En mai 2016, l’Autorité de la concurrence (l’« Autorité ») a lancé une vaste enquête sectorielle sur la publicité en ligne auprès d’acteurs clés de ce secteur (annonceurs, éditeurs, fournisseurs de service etc.). Elle a rendu, le 6 mars 2018, ses conclusions dans un rapport d’une centaine de pages.

La publicité liée aux moteurs de recherche (le « search ») ayant déjà fait l’objet d’un avis rendu en 2010[1], l’Autorité s’est ici concentrée sur la publicité « display » (les pavés, bannières, habillages intégrés au contenu d’un site pour être vus des internautes), qui se développe grâce à une exploitation commerciale des données personnelles des internautes collectées lors de leur navigation. Ces données, indispensables pour les entreprises, leur permettent notamment de mettre en œuvre des publicités ciblées et de s’adresser à une population identifiée.

Le rapport de l’Autorité fait état d’un secteur particulièrement complexe, marqué par l’émergence de nouveaux métiers, services et technologies.

Si de nombreux acteurs ont pu entrer sur ce marché, l’Autorité affirme que l'équilibre concurrentiel y est fragile, notamment en raison de la présence de deux opérateurs majeurs et dominants (la majorité des revenus de ce secteur, au niveau mondial comme au niveau français, est d’ailleurs réalisée par ces deux leaders) : Google et Facebook, qui commercialisent les services publicitaires aux éditeurs et aux annonceurs, fondés sur l’exploitation du volume gigantesque d’informations dont ils disposent sur les individus et leurs clients.

Cette domination résulte, selon l’Autorité, « du cumul de plusieurs avantages concurrentiels » tels que leur popularité, leur intégration verticale par une présence dans l’édition et l’intermédiation publicitaire, le ciblage publicitaire effectué, le volume et la variété des données qu’ils collectent et utilisent pour cibler les attentes des internautes.

Google dispose également d’avantages concurrentiels spécifiques qui résultent de sa présence à la fois dans le secteur de la publicité « Display » et dans celui de la publicité « Search ». Google a développé une interface unique à partir de laquelle les annonceurs et leurs agences peuvent gérer des campagnes Search et Display, et proposer des services d’analyses de données fondées sur ces deux canaux.

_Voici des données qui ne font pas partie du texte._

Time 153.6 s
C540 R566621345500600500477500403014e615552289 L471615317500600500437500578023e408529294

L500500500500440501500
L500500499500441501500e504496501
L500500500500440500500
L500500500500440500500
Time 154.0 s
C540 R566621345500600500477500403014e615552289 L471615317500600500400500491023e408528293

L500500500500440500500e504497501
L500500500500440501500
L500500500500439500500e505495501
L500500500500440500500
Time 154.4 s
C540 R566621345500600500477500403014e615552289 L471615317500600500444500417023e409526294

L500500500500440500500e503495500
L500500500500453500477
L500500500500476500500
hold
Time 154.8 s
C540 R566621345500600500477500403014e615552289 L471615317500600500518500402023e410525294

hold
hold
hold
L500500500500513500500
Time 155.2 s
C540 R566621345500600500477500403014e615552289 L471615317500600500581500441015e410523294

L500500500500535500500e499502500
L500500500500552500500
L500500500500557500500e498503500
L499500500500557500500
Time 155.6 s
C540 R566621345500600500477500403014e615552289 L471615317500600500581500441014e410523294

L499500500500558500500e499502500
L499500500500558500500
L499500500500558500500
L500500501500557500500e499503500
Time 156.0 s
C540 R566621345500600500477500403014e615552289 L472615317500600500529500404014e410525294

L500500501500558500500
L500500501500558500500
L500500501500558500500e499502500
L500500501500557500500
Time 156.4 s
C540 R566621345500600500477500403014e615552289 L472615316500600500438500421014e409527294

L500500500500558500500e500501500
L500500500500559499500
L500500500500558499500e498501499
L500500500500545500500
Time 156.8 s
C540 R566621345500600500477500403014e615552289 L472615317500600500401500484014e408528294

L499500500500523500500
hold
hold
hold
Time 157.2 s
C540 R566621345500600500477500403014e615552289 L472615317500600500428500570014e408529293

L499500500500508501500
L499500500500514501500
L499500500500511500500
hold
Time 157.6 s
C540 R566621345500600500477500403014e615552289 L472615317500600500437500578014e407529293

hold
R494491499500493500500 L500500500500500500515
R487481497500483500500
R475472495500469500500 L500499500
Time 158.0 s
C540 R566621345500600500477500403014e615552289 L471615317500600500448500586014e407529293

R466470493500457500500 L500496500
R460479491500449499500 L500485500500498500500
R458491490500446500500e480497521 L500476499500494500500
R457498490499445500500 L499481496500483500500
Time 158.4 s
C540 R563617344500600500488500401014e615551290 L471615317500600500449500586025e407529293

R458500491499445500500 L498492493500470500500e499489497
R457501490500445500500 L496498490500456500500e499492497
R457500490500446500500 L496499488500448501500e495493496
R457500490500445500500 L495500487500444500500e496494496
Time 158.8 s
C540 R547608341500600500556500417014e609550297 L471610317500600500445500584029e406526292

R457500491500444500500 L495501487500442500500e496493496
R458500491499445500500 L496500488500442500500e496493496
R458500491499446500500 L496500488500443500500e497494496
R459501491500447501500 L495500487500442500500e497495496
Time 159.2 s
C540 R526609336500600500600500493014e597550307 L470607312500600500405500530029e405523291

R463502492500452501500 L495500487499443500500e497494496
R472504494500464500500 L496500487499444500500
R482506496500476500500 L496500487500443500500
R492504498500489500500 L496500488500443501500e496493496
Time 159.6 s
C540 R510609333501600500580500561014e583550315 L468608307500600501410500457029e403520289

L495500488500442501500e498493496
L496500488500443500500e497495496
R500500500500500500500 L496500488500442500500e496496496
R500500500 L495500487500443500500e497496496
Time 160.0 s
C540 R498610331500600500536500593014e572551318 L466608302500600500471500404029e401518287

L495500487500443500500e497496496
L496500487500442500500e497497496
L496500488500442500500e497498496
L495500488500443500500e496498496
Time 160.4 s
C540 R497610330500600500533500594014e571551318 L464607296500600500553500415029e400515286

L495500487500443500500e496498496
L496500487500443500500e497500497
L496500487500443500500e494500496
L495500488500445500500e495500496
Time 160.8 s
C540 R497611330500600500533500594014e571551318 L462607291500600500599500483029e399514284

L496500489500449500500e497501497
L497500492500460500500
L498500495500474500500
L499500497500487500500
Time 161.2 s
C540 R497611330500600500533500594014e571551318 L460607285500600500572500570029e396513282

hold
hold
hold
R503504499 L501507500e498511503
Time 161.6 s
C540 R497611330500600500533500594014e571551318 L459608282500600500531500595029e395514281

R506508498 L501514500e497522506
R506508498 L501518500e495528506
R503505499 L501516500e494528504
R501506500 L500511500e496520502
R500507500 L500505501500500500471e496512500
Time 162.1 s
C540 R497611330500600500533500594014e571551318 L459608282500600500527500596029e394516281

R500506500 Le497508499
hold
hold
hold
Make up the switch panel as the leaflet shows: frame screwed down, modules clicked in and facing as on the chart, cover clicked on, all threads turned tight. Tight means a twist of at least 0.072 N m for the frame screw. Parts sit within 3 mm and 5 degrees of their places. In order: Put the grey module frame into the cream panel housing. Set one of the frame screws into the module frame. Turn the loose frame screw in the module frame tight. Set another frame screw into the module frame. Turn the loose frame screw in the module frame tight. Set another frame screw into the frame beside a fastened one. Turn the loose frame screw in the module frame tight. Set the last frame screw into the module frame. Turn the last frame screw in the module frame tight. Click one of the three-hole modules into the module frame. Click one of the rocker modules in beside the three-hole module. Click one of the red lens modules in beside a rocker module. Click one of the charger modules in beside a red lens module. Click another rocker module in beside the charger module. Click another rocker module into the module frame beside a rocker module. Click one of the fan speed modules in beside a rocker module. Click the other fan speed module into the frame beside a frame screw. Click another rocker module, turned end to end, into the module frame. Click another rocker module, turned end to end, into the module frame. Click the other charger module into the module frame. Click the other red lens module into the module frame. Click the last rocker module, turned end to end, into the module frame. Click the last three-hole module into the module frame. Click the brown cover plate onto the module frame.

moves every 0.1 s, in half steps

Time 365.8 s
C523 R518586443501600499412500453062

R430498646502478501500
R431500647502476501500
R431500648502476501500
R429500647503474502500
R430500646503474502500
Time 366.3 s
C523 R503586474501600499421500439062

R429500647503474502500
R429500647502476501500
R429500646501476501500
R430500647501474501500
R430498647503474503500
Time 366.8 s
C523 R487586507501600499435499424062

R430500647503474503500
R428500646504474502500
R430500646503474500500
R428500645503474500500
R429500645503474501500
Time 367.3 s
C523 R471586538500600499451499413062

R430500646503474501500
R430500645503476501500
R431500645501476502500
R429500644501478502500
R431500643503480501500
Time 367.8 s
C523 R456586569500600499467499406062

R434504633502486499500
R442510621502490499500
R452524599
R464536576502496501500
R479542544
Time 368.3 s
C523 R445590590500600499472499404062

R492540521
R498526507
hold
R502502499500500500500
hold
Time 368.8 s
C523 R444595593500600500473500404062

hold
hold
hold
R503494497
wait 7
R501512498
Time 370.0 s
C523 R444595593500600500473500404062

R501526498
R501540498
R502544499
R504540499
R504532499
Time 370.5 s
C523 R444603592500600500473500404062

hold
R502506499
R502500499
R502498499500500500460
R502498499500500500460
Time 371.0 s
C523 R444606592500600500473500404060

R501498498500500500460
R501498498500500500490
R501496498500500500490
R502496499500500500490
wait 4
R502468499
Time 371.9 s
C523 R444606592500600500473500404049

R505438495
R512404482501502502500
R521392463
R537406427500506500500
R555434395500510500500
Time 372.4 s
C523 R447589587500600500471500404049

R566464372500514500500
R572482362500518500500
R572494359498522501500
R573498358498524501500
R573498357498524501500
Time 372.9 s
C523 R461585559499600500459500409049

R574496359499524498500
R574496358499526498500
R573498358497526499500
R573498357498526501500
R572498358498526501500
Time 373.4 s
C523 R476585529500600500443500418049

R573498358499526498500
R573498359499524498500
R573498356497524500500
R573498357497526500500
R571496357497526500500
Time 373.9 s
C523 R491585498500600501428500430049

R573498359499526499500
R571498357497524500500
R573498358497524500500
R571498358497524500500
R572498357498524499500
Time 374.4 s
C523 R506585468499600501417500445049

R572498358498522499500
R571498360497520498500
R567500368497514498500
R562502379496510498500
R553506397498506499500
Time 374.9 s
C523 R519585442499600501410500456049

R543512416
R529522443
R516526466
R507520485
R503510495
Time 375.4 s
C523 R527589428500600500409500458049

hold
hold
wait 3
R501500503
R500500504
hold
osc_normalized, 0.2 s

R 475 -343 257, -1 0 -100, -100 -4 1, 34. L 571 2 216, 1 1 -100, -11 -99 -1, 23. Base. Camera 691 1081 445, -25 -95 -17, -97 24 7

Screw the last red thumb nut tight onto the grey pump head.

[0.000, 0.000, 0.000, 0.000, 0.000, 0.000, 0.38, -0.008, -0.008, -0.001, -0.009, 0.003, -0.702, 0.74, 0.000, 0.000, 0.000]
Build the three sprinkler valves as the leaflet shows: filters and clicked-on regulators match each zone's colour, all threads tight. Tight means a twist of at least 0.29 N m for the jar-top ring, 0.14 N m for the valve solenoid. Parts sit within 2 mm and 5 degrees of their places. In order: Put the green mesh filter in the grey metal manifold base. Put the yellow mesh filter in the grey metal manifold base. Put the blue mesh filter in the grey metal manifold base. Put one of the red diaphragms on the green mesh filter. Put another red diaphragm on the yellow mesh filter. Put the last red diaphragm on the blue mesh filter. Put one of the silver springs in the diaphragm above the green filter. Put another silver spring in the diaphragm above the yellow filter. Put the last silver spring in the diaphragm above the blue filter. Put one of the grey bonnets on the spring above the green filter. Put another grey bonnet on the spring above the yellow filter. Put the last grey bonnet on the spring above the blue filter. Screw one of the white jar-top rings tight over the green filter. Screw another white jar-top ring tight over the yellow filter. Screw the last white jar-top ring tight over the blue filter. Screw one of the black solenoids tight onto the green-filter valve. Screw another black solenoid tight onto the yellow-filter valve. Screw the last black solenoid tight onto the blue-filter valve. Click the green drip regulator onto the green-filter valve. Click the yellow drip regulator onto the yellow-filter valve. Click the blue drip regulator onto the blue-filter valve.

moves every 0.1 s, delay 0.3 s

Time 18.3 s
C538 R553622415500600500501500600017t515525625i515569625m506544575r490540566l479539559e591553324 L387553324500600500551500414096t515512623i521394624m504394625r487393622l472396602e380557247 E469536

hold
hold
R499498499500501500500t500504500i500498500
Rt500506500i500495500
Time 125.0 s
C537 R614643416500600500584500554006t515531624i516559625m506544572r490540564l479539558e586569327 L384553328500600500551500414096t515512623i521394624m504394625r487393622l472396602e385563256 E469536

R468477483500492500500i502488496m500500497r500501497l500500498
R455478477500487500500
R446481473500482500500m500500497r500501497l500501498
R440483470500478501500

L’Autorité met également en avant la réponse de « plusieurs acteurs » interrogés lors de l’enquête qui estiment que leur situation est fragilisée par des pratiques individuelles et collectives de certaines entreprises. Ces acteurs évoquent notamment des stratégies de couplages ou de ventes liées, de prix bas et d'exclusivités. Ces dernières peuvent être abusives lorsqu’elles suppriment ou restreignent à l’acheteur le choix de se fournir ailleurs ou empêchent l’accès au marché aux autres producteurs. L’Autorité rappelle d’ailleurs que la Commission européenne avait adressé à Google une communication des griefs relative à son service AdSense s’agissant d’une exclusivité susceptible de porter atteinte à la concurrence[2].

Des plaintes ont également été formulées sur l’existence d'effets de levier, de freins à l'interopérabilité et des restrictions sur les possibilités de collecter et d'accéder à certaines données. En outre, certains éditeurs et intermédiaires se sont plaints de traitements discriminatoires de la part d’acteurs qu’ils estiment dominants dans le secteur de l’intermédiation publicitaire.

Dans la dernière partie de son avis, l’Autorité souligne l’importance de la régulation des données personnelles, et de l’aide que pourrait apporter la CNIL s’agissant de la collecte des données issues de l’étude des comportements des internautes sur les sites et les applications. Enfin, elle annonce la nécessité de développer un cadre législatif qui permettrait aux éditeurs et annonceurs de bénéficier d’un niveau de transparence élevé dans leurs relations avec les intermédiaires publicitaires et les plateformes de distribution de contenus.

Au vu des préoccupations exprimées par les acteurs du secteur, le communiqué de presse relatif à la publication de l’avis précise que les services d’instruction de l’Autorité procèderont à un examen préliminaire des éléments rassemblés aux fins de déterminer s’il y a lieu d’ouvrir une ou plusieurs procédures contentieuses. Cela devrait intervenir très rapidement. La présidente de l’Autorité a indiqué lors d’une conférence de presse, sans identifier les acteurs qui pourraient être visés, que « [l]a décision d'ouvrir des contentieux pourrait être prise dans un délai de quelques mois ».